For our own part, we at the KTH Centre for the Future of Places, and our research networks, are eager to explore these and related topics.  We are particularly interested in the requirements for good quality public space, how it is achieved and maintained, what are the scales at which it needs to be established, and other fascinating and important questions.   We are eager to work with others to develop and share useful findings within a larger implementation network. Surely that is the kind of “joined-up” approach that is going to be needed.

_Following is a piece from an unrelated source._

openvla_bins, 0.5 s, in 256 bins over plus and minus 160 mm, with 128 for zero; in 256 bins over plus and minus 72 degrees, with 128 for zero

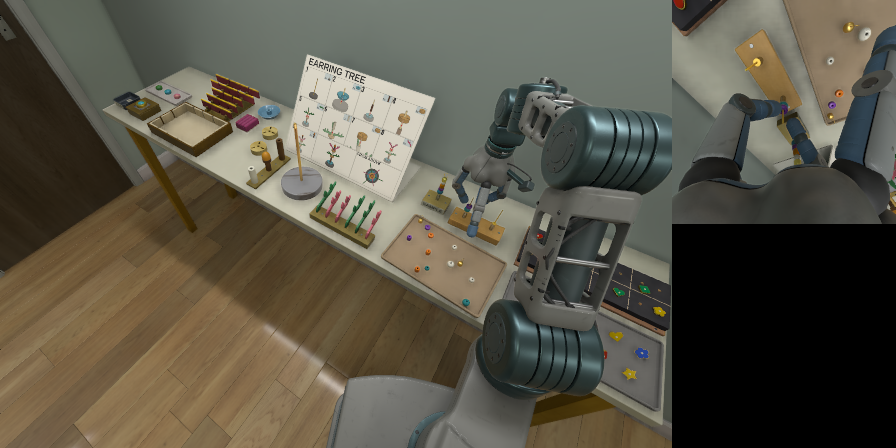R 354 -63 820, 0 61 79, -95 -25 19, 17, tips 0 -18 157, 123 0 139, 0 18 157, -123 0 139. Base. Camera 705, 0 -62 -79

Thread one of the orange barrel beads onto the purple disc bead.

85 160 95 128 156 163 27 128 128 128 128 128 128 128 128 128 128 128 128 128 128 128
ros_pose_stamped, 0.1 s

We will have to step out of our “silos,” and understand the broader goals of the New Urban Agenda, and how to achieve them.  Joan Clos, the Secretary-General of Habitat III, could have been speaking for our own centre when he described the challenge ahead:

In general, the urban community has become lost in strategic planning, masterplanning, zoning and landscaping… All these have their own purposes, of course — but they don’t address the principal question, which is the relationship in a city between public space and buildable space. This is the art and science of building cities.  And until we recover this basic knowledge, we will continue to make huge mistakes.

The hopeful message is that these goals can be achieved.  They are not mysterious, but they will require significant work to bring about, and significant changes in our old ways of thinking.  The main thing we can celebrate is that we do have a basis on which to work together on these issues, and make progress.  At last we do have a “new urban agenda” – and that is a huge step forward.